The 1990s was also the time the Indian Navy had begun to decommission large numbers of its corvettes and frigates acquired in the 1960s. Build rates at domestic shipyards meant these retiring warships could not be replaced quickly enough. Naval teams began searching for an inexpensive frigate-sized platform in the Russian federation which  could be built quickly in large numbers. There was a problem. Soviet warships focused on the ASW warfare — to destroy NATO submarines lurking around the home waters of the Soviet Union and clear the path for their fleets and submarines. The Soviet navy had either large ASW cruisers or destroyers or small ASW frigates of the Krivak and the Neustrashimy class. The Indian Navy evaluated both these designs and found the Krivak best suited to its requirements. The Krivak class frigate were designed to sprint at high speeds chasing submarines and destroying them with rockets, torpedoes and missiles. The 3,300 ton warships were powered by twin gas turbines and had a unique bow missile box housing the SS-N-14 anti-submarine missile. It had two single 100 mm gun mounts aft and carried the usual torpedo and ASW rocket fit common to Soviet warships. 

Russia’s Severnoye Design Bureau modified the Krivak design to the Indian Navy’s requirements as the 1135.6 class. The forward ASW missile launchers were replaced by a 100-mm gun and vertical launch silos for the 3M-54 Club anti-ship and land-attack cruise missiles. Two Shtil-1 medium-range surface to air missile launchers, forward and aft, were added to the warship. Two Kashtan Close In Weapon Systems (CIWS) were added on either beam to shoot down incoming anti-ship missiles. The aft gun mounts were removed and space created for a helicopter hangar housing a Kamov-28 ASW helicopter or a Kamov-31 radar picket helicopter. The weight of the warship increased to around 3,500 tons with a full displacement of around 3,800 tons. The newest unit, the Tamal displaced around 3,900 tons. 

The design impressed the Russian Navy which began building and inducting them as the Admiral Grigorovich class from 2010 onwards. Russia’s capture of Crimea in 2014 complicated the construction of three Grigorovich hulls at Yantar.

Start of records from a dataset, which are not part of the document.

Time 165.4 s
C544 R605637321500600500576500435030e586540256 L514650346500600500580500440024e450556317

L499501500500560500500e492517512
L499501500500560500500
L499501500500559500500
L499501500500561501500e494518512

Ukraine suspended the supply of the Zorya gas turbines used to power the warships. Russia offered two of the hulls to the Indian Navy in 2018. India purchased the two hulls for $950 million and the technology transfer to build them at the GSL. 

The last foreign-built warship 
The Tamal blends Indian and Russian cutting-edge technologies and best practices in warship construction.  An Indian defence ministry release says the indigenous content of the ship has been enhanced to 26 % and the number of made-in-India systems have more than doubled to 33. The warship is equipped with eight BrahMos supersonic missiles for anti-ship and land-attack capabilities. It has a HUMSA NG Mk II sonar with the anti-submarine weapon firing complex amongst a host of cutting-edge weapon and sensors of Indian origin. It also features modern communication and data-link systems, navigation equipment and critical infrastructure, making the ship a powerful asset for naval operations. The major Indian OEMs involved were BrahMos Aerospace Private Limited, Bharat Electronics Limited, Keltron, Nova Integrated Systems from Tata, Elcome Marine and Johnson Controls India among others.